Adraste est peu enclin à s’associer aux autres. Son tempérament tout en angle le mène à ne consacrer qu’une attention moyenne à la communauté. Il lui arrive bien sûr de parler à des gens et de répondre à des questions. Et tout autant de participer à des conversations pour peu qu’elles ne soient ni trop longues ni trop animées, car l’opposition à ses propos le blesse facilement. Mais c’est ainsi, la foule l’a toujours un peu insupporté, et maintenant, le moindre regroupement d’amis, de parents, ou de collègues lui coûte. Il vit seul. Et il en montre une forme de fierté.
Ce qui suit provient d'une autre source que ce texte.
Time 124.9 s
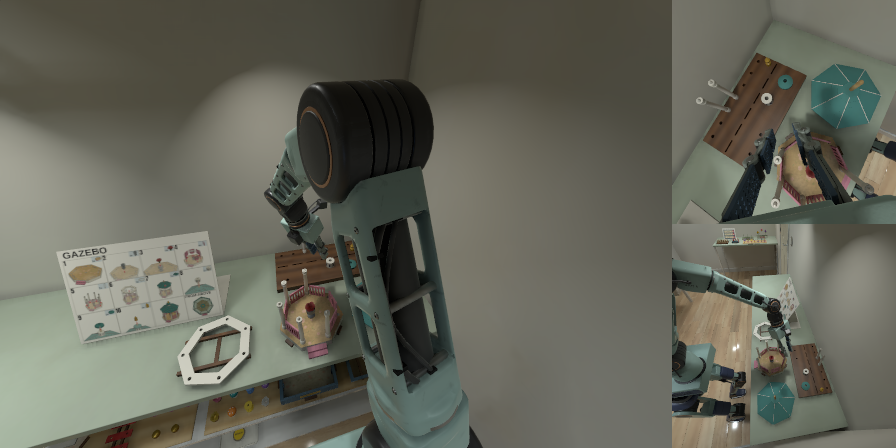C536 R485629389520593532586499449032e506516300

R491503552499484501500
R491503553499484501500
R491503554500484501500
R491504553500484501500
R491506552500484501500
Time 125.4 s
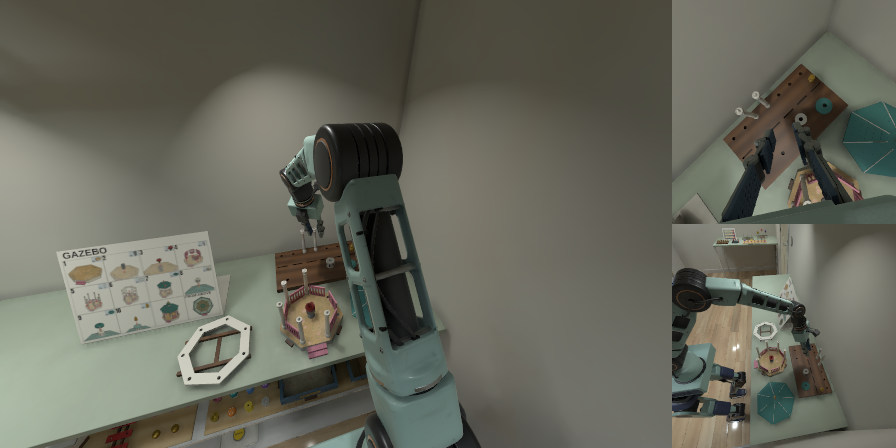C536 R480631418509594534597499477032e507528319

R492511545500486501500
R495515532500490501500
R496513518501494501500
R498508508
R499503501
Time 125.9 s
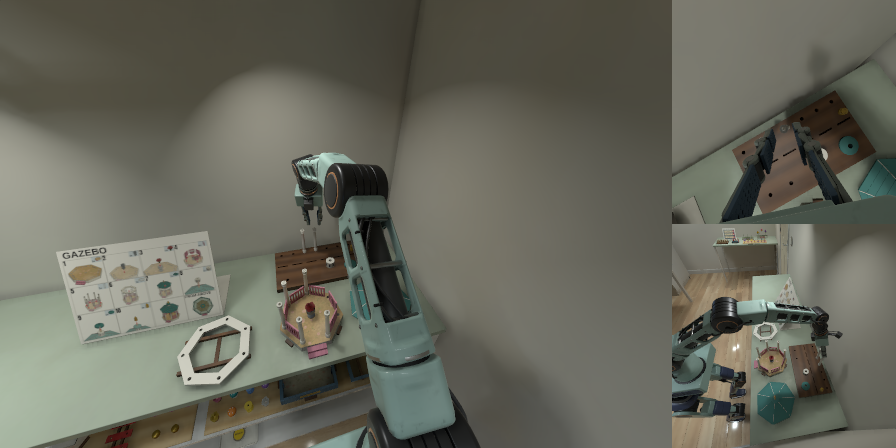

Il organise chaque étape de son existence sur un modèle semblable, et ce modèle veut qu’il y ait, comme les années passent et comme l’âge avance, plus rien qui ne soit pas commun aux autres jours ; il a l’habitude à présent consolidée de rentrer chez lui très vite après son travail, qu’il a jadis aimé, pour profiter de son intérieur et d’un moment de solitude méritée loin de la multitude de la semaine et de la vie professionnelle. Il fume. Il se passionne pour les pierres. Écouter de la musique, lire quelques journaux, et pratiquer des mots croisés, voici ses seules aventures. Et cultiver son jardin, encore et encore. Et fumer encore. Et c’est ainsi, il ne sert à rien de l’interroger sur ce point, Adraste ne concède rien. Sa convivialité, encore flexible jusqu’à l’âge mûr, s’use et pâlit. Son entourage – au travail, et un peu, sa famille – remarque qu’il sourit de moins en moins comme ses tempes grisonnent. Sitôt que son intimité est sur le point d’être approchée par un hôte, Adraste s’en inquiète d’abord, puis, si l’autre insiste pour passer un moment, notre solitaire en deviendra plus rigide et quelque chose en lui cristallisera jusqu’à se rompre. Plus difficile de relation, de l’avis de tous, il en accroît d’autant son hostilité au monde. Il est fier qu’on ne comprenne pas cette distance abyssale qui ceint sa vie de toute part. Les hommes et les femmes qui composent le monde en société ne l’intéressent plus : qu’aurait-il comme avantage à les fréquenter, quand ils n’ont rien à dire ni à donner pour le réjouir ? Ceux-ci l’agacent, d’avoir une vie moins solitaire, et cet usage de vivre constamment les uns avec les autres.

Peu à peu, il échappe à l’attraction de cette gravité ancienne. Il ne sort plus, ne fréquente plus, sauf s’il y est contraint, ne visite plus. Cela fait à présent bien des années qu’un cinéma ne l’a pas vu en salle, ni un restaurant. Il aime rester chez lui car il y trouve la paix, en fumant encore. Il n’y fait rien de téméraire ou d’original, ni rien du tout d’ailleurs. Il apprécie ce silence circulaire qui le ressource, il n’écoute plus de musique. Tout entier incliné sous l’érosion douce de la solitude, il se repose alors de l’exaspération constante que lui cause la société des gens. Les conversations se font courtes, et il les brise au plus à la troisième réplique. Les autres y goûtent très peu, car Adraste, à force de ruptures, est devenu désagréable. Sa posture est tranchante et brute maintenant. L’humanité lui en veut en retour, et rassemble du ressentiment à son égard. Puis l’abandonne à ce destin minéral. Lui n’en a pas souci. Il n’est pas gêné de cet éloignement ; il trouve même un certain plaisir à envoyer des piques, des reproches parfois. C’est un ultime plaisir, adresser un trait qui blesse. Ou pas. Peu de choses maintenant l’intéressent, à part des souvenirs. Il arrête de lire, les livres d’abord, puis les journaux ; il cesse peu à peu de cuisiner ses repas. Son jardin est depuis longtemps en jachère. Lui-même ne sait plus quand il a cessé d’aimer des choses et des humains. Il est si seul et si tranquille. S’il n’aime pas le monde et si le monde ne l’aime pas, alors d’où vient la faute ?

Un jour Adraste est malade, gravement, et n’ayant plus de repère pour s’accrocher, plus de visite pour le soutenir, et plus d’envie pour résister, après quelques mois de soins administrés sans combat, orgueilleusement solitaire il succombe, assis et loin de tous, comme sombre sous les flots et sous la masse immobile des récifs qui l’entourent, une île noire et hostile.